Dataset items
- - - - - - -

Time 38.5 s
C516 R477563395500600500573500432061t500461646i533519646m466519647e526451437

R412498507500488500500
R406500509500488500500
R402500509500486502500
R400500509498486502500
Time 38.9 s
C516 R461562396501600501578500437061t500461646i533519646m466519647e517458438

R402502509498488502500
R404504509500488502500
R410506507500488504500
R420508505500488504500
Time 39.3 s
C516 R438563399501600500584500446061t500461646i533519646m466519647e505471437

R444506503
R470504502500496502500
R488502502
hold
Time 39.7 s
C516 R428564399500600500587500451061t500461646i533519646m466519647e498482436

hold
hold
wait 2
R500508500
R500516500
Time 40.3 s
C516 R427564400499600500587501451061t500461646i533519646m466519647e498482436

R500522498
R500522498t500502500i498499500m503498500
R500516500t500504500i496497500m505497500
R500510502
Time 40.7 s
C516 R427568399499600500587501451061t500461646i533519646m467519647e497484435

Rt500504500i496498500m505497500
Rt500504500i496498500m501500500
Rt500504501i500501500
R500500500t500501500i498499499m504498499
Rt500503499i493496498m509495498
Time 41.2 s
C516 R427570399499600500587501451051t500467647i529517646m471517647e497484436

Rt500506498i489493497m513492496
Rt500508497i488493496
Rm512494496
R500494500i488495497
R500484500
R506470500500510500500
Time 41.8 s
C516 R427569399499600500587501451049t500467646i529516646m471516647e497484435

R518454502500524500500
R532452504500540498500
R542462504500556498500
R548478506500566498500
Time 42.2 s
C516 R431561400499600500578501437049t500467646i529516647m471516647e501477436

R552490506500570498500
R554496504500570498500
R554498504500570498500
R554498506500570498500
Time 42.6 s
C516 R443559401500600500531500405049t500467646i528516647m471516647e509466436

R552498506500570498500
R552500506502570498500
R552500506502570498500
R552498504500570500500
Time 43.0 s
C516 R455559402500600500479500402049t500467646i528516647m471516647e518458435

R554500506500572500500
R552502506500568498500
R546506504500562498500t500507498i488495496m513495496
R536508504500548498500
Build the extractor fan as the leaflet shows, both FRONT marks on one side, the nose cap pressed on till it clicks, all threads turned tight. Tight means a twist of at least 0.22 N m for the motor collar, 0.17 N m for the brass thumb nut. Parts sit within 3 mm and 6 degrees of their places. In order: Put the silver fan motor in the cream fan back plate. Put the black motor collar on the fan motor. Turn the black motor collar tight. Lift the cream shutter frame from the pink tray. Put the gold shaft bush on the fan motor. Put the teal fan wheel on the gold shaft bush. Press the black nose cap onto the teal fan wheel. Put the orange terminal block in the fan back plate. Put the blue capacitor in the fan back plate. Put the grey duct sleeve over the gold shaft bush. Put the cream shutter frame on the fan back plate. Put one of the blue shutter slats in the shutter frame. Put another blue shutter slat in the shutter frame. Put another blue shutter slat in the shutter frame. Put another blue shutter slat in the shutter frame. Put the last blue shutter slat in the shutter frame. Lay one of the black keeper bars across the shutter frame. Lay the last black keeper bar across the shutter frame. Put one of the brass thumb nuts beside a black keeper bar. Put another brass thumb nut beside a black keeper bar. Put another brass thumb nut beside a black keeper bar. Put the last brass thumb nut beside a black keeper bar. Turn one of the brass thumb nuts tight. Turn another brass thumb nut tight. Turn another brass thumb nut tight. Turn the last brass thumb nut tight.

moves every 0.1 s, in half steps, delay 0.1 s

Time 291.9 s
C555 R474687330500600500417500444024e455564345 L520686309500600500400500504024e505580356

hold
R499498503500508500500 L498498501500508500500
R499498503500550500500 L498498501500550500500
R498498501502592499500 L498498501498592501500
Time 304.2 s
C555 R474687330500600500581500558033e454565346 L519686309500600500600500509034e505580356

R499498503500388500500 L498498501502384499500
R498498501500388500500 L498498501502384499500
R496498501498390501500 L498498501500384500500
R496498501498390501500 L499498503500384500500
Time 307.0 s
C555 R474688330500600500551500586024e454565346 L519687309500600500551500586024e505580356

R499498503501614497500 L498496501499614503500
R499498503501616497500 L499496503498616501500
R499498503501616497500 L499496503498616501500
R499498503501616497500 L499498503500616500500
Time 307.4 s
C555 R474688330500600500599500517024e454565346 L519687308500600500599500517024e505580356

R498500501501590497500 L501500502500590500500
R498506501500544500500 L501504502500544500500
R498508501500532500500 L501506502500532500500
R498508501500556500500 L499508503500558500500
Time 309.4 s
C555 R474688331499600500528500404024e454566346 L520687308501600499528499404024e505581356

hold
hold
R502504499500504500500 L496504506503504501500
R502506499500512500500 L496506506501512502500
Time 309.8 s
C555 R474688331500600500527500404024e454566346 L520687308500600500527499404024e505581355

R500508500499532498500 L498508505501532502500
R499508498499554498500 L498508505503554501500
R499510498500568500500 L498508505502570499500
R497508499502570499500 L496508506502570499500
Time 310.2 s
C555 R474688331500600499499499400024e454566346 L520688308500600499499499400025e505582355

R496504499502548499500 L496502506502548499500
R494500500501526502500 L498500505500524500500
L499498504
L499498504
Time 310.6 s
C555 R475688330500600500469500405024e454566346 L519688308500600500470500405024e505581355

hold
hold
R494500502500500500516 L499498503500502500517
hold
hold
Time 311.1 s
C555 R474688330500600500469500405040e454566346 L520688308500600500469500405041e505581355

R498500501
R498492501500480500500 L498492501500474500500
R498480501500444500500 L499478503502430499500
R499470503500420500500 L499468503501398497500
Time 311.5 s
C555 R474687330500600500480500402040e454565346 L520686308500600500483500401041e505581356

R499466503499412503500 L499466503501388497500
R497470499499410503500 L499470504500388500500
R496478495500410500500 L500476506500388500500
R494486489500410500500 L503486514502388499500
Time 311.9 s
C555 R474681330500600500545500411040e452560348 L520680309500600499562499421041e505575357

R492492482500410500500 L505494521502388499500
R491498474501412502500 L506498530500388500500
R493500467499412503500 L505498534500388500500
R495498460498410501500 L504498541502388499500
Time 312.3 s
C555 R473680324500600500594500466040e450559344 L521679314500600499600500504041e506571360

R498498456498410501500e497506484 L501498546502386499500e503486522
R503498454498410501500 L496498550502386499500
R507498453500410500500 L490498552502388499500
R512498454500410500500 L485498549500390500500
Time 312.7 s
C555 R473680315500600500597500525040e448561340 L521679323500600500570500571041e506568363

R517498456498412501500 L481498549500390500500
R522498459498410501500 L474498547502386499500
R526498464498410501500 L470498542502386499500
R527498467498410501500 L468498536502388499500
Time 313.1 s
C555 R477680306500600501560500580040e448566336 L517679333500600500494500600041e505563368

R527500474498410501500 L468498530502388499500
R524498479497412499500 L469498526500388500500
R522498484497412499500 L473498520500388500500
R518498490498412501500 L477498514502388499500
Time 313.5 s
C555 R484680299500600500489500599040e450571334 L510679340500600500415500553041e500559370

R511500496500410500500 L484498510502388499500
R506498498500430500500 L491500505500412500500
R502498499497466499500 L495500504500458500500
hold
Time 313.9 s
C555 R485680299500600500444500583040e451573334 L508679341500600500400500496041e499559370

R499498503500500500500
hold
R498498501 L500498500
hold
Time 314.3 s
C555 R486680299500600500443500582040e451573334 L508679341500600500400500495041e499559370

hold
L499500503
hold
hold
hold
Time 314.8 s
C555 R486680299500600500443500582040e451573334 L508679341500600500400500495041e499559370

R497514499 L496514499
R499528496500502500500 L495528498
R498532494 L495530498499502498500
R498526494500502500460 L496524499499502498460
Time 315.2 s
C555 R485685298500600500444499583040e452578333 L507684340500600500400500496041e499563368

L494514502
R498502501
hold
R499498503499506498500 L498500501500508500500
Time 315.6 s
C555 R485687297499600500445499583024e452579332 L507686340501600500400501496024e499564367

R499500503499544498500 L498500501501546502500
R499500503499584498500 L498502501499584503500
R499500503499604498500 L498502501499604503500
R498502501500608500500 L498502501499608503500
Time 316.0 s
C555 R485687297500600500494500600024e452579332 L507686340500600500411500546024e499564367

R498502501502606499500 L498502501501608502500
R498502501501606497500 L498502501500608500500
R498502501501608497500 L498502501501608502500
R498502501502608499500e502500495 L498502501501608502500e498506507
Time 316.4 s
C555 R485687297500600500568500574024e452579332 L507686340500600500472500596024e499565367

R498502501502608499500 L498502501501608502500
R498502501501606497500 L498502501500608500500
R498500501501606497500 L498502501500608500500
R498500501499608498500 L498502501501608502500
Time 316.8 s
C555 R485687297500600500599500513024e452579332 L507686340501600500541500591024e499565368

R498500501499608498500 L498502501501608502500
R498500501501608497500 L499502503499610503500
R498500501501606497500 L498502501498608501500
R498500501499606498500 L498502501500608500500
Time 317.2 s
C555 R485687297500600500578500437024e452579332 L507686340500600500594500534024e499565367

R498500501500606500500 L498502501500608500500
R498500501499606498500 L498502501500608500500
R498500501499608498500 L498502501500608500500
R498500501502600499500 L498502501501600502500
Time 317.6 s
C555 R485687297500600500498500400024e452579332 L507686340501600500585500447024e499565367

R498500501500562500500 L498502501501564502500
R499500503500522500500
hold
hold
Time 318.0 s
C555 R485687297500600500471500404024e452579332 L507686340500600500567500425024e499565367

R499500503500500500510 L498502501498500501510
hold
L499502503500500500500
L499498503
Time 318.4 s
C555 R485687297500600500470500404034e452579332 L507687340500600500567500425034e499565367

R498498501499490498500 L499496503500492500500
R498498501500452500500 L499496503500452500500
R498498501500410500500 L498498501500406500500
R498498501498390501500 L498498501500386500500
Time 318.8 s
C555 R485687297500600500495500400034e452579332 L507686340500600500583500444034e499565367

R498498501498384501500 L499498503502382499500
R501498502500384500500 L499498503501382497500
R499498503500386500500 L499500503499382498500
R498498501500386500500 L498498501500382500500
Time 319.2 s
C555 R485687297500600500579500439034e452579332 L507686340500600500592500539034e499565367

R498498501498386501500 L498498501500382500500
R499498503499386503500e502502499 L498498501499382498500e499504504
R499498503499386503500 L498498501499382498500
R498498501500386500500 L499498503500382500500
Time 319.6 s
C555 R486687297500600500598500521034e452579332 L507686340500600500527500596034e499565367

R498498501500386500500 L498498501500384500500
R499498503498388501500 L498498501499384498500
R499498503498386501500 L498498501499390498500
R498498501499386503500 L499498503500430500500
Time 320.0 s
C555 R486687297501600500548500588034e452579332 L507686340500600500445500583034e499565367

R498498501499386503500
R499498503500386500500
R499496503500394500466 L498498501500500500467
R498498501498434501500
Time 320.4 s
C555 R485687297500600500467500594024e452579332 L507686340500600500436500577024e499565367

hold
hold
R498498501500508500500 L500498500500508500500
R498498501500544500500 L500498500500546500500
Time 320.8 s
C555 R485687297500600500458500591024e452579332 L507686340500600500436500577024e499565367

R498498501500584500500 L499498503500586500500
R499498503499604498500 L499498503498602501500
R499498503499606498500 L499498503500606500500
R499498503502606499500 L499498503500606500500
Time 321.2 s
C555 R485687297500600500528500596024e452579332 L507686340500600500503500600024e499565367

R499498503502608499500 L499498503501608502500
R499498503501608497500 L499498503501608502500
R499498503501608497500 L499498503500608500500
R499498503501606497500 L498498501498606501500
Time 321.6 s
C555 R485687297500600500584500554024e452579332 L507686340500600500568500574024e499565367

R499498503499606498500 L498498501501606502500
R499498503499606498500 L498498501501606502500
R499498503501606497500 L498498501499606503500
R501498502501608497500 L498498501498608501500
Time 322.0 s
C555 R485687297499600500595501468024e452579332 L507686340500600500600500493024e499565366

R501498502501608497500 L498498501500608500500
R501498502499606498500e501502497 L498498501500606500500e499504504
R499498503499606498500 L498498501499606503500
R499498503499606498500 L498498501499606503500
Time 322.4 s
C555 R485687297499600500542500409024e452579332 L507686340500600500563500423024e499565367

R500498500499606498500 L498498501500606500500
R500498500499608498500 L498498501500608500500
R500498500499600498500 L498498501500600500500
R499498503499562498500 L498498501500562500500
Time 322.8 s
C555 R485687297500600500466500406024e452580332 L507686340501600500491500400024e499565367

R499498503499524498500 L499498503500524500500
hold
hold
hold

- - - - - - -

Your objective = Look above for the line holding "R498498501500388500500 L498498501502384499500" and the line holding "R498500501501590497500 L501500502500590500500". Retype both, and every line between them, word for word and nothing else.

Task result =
R498498501500388500500 L498498501502384499500
R496498501498390501500 L498498501500384500500
R496498501498390501500 L499498503500384500500
Time 307.0 s
C555 R474688330500600500551500586024e454565346 L519687309500600500551500586024e505580356

R499498503501614497500 L498496501499614503500
R499498503501616497500 L499496503498616501500
R499498503501616497500 L499496503498616501500
R499498503501616497500 L499498503500616500500
Time 307.4 s
C555 R474688330500600500599500517024e454565346 L519687308500600500599500517024e505580356

R498500501501590497500 L501500502500590500500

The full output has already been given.